Helle Helle's 'They' Review: A Minimalist Masterpiece of Mother-Daughter Bond
Helle Helle's 'They': A Masterpiece of Mother-Daughter Bond

Helle Helle's 'They': A Quietly Powerful Exploration of Family Bonds

Danish author Helle Helle's novel They, now available in the UK through Martin Aitken's precise translation, presents a remarkably understated yet emotionally resonant portrait of a mother-daughter relationship facing terminal illness. This minimalist masterpiece demonstrates how the most profound human connections often reveal themselves through the smallest, most ordinary moments of daily life.

The Unspoken Language of Family

The story unfolds in a quiet Danish backwater on the island of Lolland, where an unnamed mother and her sixteen-year-old daughter live above a hairdresser's salon. Their world consists of simple routines: walking through spring-awakened fields, grocery shopping, attending evening classes together. Helle's prose captures their symbiotic closeness with remarkable economy, showing how they share silent moments sitting by windows, reading the local weekly newspaper, and drinking tea in synchronized sips.

What makes They particularly compelling is how Helle handles the revelation of the mother's terminal diagnosis. Rather than descending into sentimental melodrama, the novel maintains its quiet observational tone as life continues much as before, albeit with the daughter now spending long hours visiting her mother in hospital. These hospital scenes contain some of the book's most tender moments, including a heartbreaking exchange where the mother offers her daughter morphine for a broken toenail.

The Inversion of Caregiving Roles

As the mother returns home from hospital, their relationship undergoes a subtle but profound transformation. The daughter must now assume caregiving responsibilities, struggling with household tasks like vacuuming and cleaning the toilet. Helle captures the emotional complexity of this role reversal with remarkable sensitivity, showing how the daughter's carefully maintained composure occasionally fractures in unexpected moments—crying into a fur-collared coat in a shop or developing irrational hatred toward a carpet.

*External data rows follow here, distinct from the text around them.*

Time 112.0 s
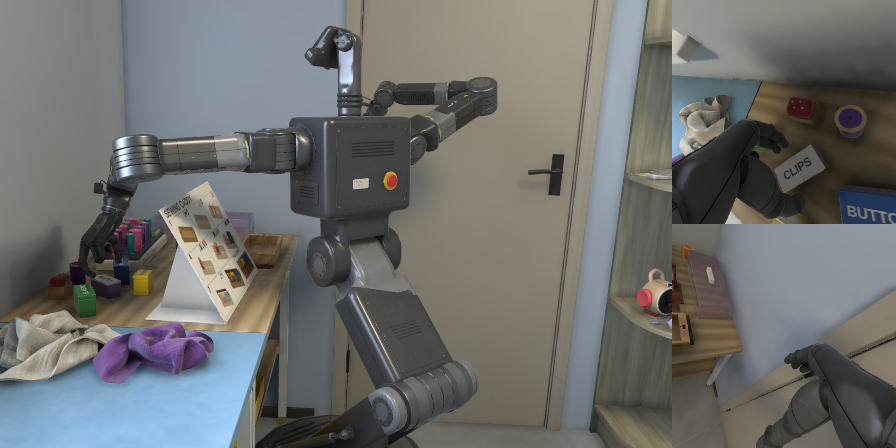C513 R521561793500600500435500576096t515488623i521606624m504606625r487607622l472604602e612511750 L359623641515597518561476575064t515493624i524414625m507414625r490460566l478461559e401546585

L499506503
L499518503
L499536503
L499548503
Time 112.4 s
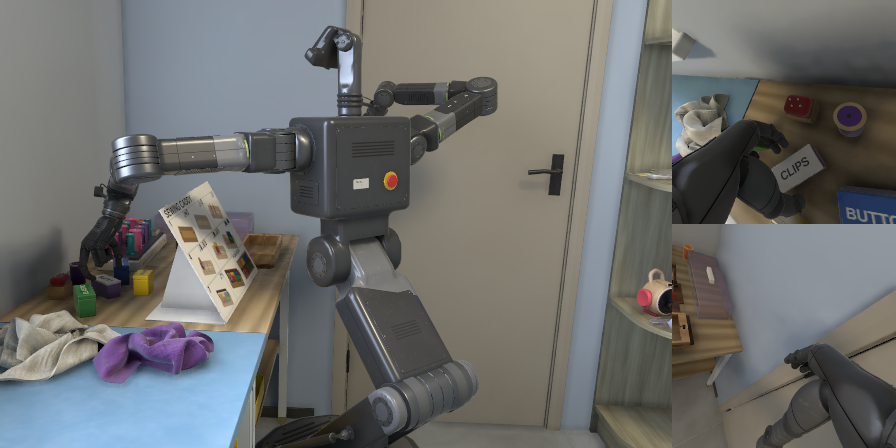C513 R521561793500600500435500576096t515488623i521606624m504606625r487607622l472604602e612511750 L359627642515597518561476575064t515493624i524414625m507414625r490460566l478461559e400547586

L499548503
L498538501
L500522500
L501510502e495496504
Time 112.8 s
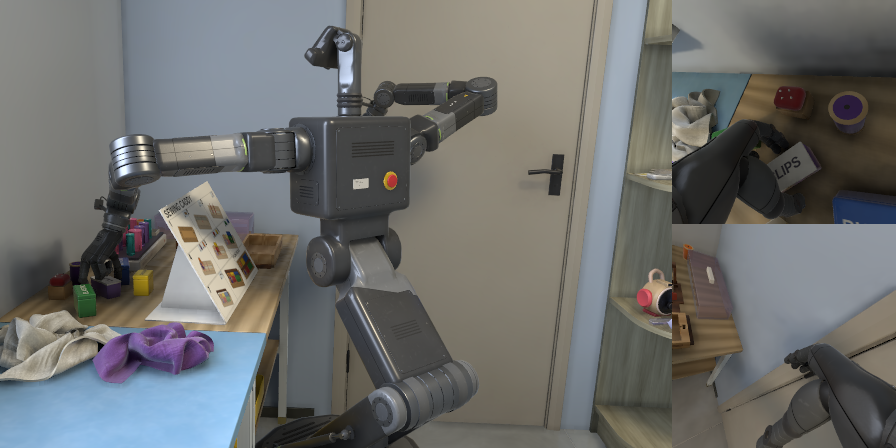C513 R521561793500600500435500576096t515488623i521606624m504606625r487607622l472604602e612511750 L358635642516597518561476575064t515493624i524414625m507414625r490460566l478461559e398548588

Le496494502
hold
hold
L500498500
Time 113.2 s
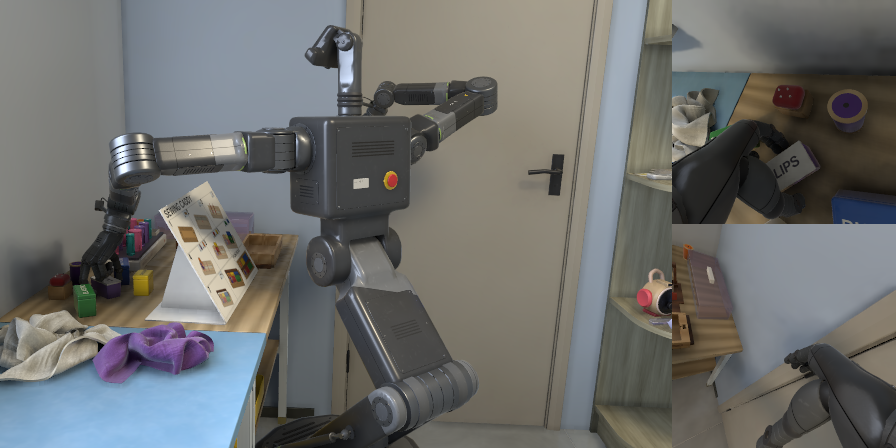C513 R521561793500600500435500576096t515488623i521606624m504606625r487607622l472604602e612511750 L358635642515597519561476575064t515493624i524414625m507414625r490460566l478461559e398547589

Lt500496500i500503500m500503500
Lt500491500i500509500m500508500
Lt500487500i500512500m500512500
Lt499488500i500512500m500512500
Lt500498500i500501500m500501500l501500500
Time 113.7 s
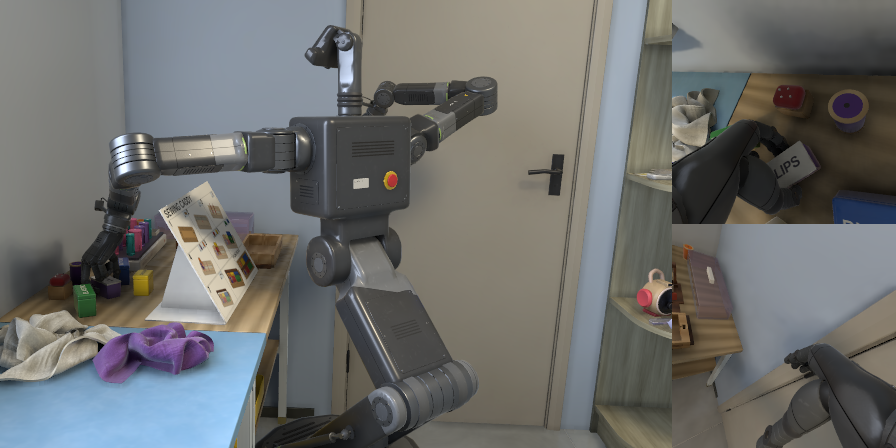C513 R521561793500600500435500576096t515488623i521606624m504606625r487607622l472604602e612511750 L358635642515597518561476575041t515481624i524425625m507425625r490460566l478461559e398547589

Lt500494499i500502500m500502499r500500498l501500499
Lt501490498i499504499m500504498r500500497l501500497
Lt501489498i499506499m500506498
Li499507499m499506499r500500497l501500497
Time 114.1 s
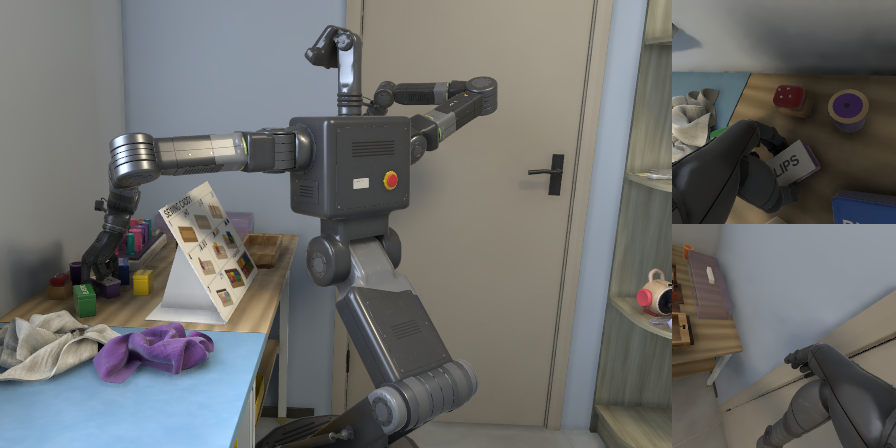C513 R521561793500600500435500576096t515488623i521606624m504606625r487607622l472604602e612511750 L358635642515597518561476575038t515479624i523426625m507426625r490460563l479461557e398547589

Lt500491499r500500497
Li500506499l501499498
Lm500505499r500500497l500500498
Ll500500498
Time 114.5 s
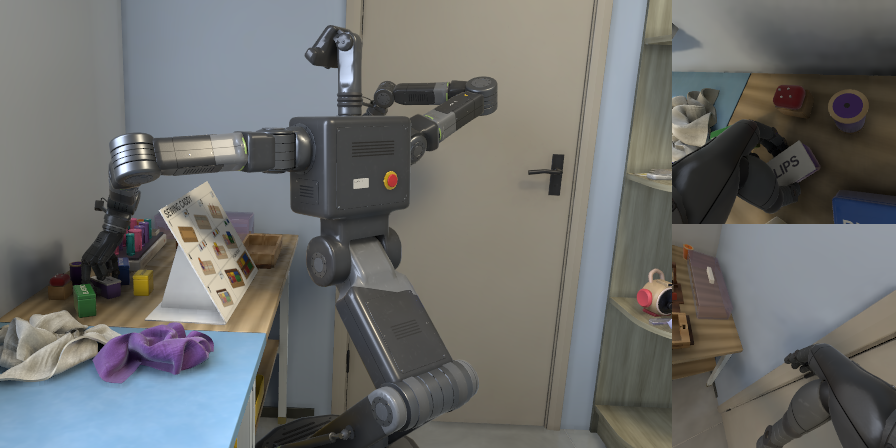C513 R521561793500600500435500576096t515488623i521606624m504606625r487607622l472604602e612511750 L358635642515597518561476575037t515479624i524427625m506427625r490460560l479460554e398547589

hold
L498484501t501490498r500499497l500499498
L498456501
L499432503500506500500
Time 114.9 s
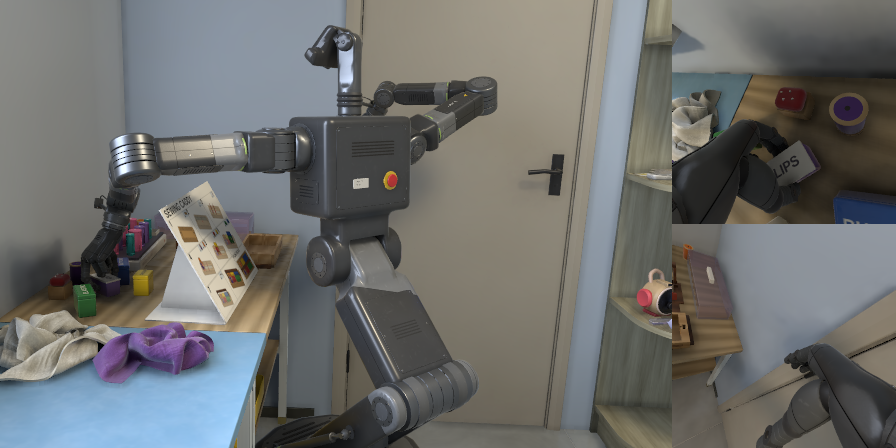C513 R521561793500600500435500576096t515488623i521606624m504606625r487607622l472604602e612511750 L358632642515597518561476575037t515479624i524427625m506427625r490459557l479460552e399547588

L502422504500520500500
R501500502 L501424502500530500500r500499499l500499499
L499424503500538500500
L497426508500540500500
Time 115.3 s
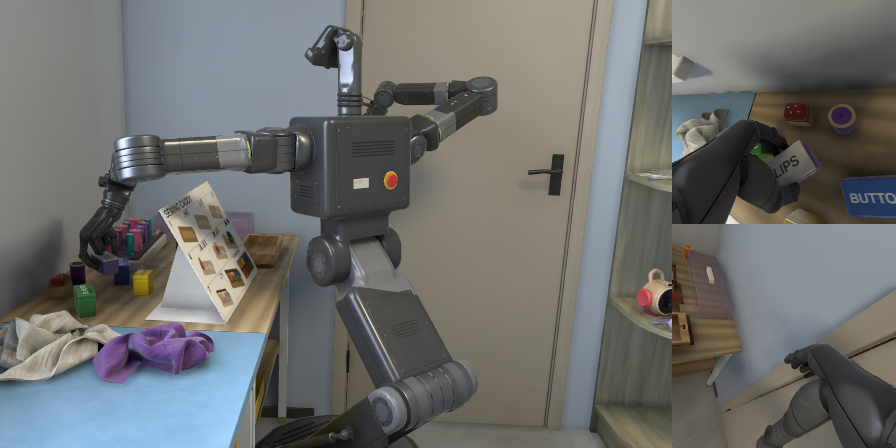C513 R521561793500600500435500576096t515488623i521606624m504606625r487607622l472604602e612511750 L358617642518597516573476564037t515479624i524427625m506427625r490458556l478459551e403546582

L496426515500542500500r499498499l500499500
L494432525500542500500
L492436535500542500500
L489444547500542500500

Simultaneously, the novel maintains its focus on the daughter's teenage experience—her shifting friendships, anxieties about popularity and appearance, and the overwhelming sense of an uncertain future. The mother's limited time intensifies these normal adolescent concerns, creating a poignant tension between the urgency of impending loss and the slow passage of ordinary days.

The Power of Minimalist Storytelling

Helle's greatest achievement in They lies in her ability to find profound meaning in seemingly insignificant details. The accumulation of small moments—shared laughter over biscuits, singing childhood songs together, the rustle of garlands outside their window—builds into a powerful meditation on mortality, care, and the unspoken bonds that define family relationships.

While some readers might find the novel's minimalist approach challenging, those who embrace its quiet rhythm will discover a story that demands and rewards close attention. The tension of impending loss never resolves into dramatic climax but instead creates a sustained awareness of life's fragility, forcing both characters—and by extension, the reader—to appreciate each present moment more fully.

A Testament to Translation Excellence

Martin Aitken's translation deserves particular praise for maintaining the delicate balance of Helle's original Danish prose. The English version preserves the novel's sparse elegance while ensuring that every emotional nuance resonates with English-speaking readers. Published by Akoya Books at £12.99, this translation makes Helle Helle's distinctive voice accessible to a wider audience without sacrificing the subtlety that makes her work so distinctive.

They stands as a remarkable achievement in contemporary European literature—a novel that proves how much can be communicated through what remains unsaid. Its precise, controlled storytelling creates an unforgettable reading experience that lingers long after the final page, reminding us to slow down and notice the quiet moments that truly define our most important relationships.